Rating: R
Stars: Joseph Gordon-Levitt, Shailene Woodley, Rhys Ifans, Nicolas Cage, Melissa Leo, Zachary Quinto, Tom Wilkinson, Timothy Olyphant
Writers: Kieran Fitzgerald & Oliver Stone, based on the books by Anatoly Kucherena and Luke Harding
Director: Oliver Stone
Distributor: Open Road
Release Date: September 16, 2016
SNOWDEN, per its title, dramatizes the story of Edward Snowden, played here by Joseph Gordon-Levitt. Moving between the years 2004 and 2013, the film uses a pivotal set of interviews as a framing device. Snowden starts out as a conservative young aspiring military man who gets recruited into the NSA. Snowden’s computer skills earn him promotions, his dislike for agency tactics cause him to quit, his love of writing code brings him back into the intelligence world as a consultant. Finally, Snowden’s growing horror at the extent of U.S. domestic surveillance causes him to – spoiler alert if you’ve somehow never heard of Edward Snowden – go to the press with proof of what he knows.
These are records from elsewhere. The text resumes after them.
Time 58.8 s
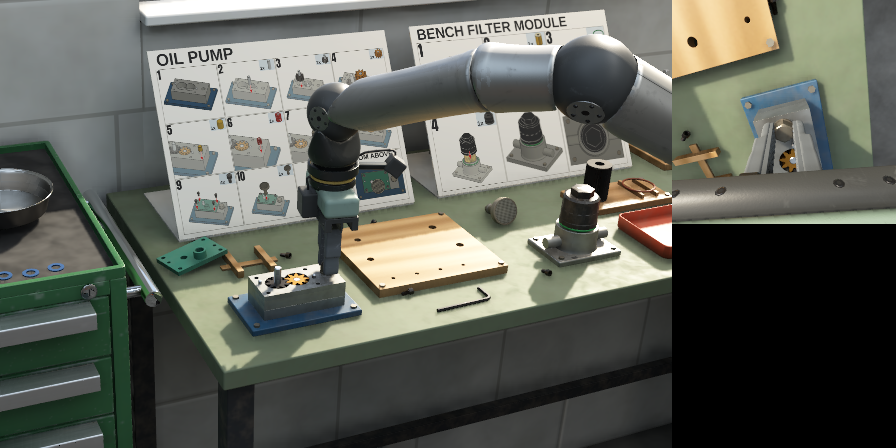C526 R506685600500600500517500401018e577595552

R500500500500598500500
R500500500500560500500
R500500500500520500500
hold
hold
SNOWDEN the movie is squarely on the side of Snowden the man, and fair enough. Director Oliver Stone and his co-screenwriter Kieran Fitzgerald, working from nonfiction books by Anatoly Kucherena and by Luke Harding, clearly share Snowden’s outrage. What’s disappointing and even kind of remarkable is that they don’t make a very credible case as to why we should be outraged, even though there are plenty of valid arguments out there.
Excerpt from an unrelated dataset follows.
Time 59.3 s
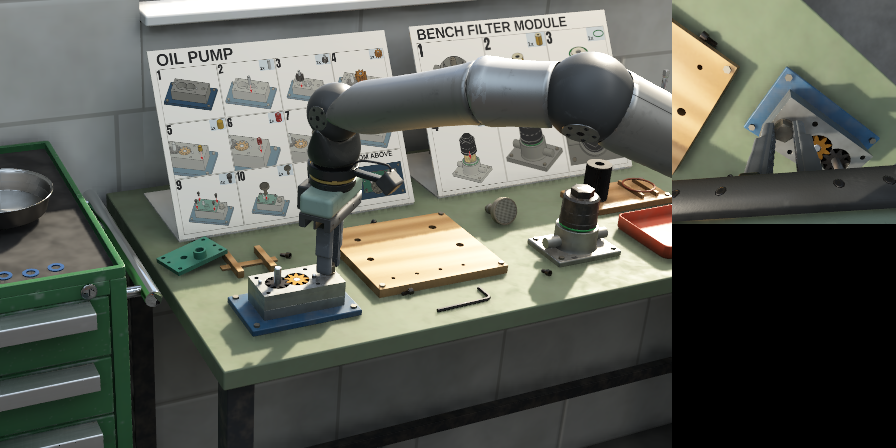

Gordon-Levitt is terrific, as well as made to look very like the real Snowden, who shows up at the end of the film. The filmmakers do a fine job of demonstrating how Snowden is at first professionally seduced by some very bright people (Rhys Ifans is very magnetic as his government mentor) and then progressively disillusioned and even horrified by how his work is being bent to unpleasant, even murderous ends.
However, SNOWDEN isn’t great at connecting the dots between drone strikes in the Middle East and illegal government surveillance in the U.S. We get lectures, with digital charts, on how the ability of software to connect people to one another can turn anyone into a suspect, and open innocent folks up to governmental blackmail. We get a look at software experts who range from cynical to oblivious when it comes to the application of the technology they devise.
What we don’t get is something that illustrates in dramatic terms how this affects, or even could potentially affect, American citizens. The one case we’re shown where illegal use of Facebook (of all things) leads to tragedy involves foreign citizens on foreign soil. We may find the incident vile or, conversely, think there’s an argument to be made for the potential greater good. Either way, it’s not an instance of domestic spying.
SNOWDEN also devotes what feels like a good portion of its time to the relationship between the protagonist and his girlfriend Lindsay Mills, played by Shailene Woodley. Woodley is convincing, but even if it’s true to life, the movie doesn’t do much new with the whole “you’re too preoccupied with work, and not here for me enough” dynamic between them.
There is some suspense in the framing device of the journalists – Laura Poitras (played here by Melissa Leo), Glenn Greenwald (Zachary Quinto) and Ewen MacAskill (Tom Wilkinson) – who are breaking Snowden’s story to the world. Precisely because the stakes and timeline of their revelations are clear and immediate, this part of the movie occasionally threatens to overwhelm both Snowden’s narrative and the nature of the revelations.
SNOWDEN works intermittently, and it’s interesting. We can even get intellectually roused about its topics. But it never gets visceral. We’re never made to share the urgency felt by the people we’re watching, and since this seems to be the aim of the film, it’s a significant shortfall.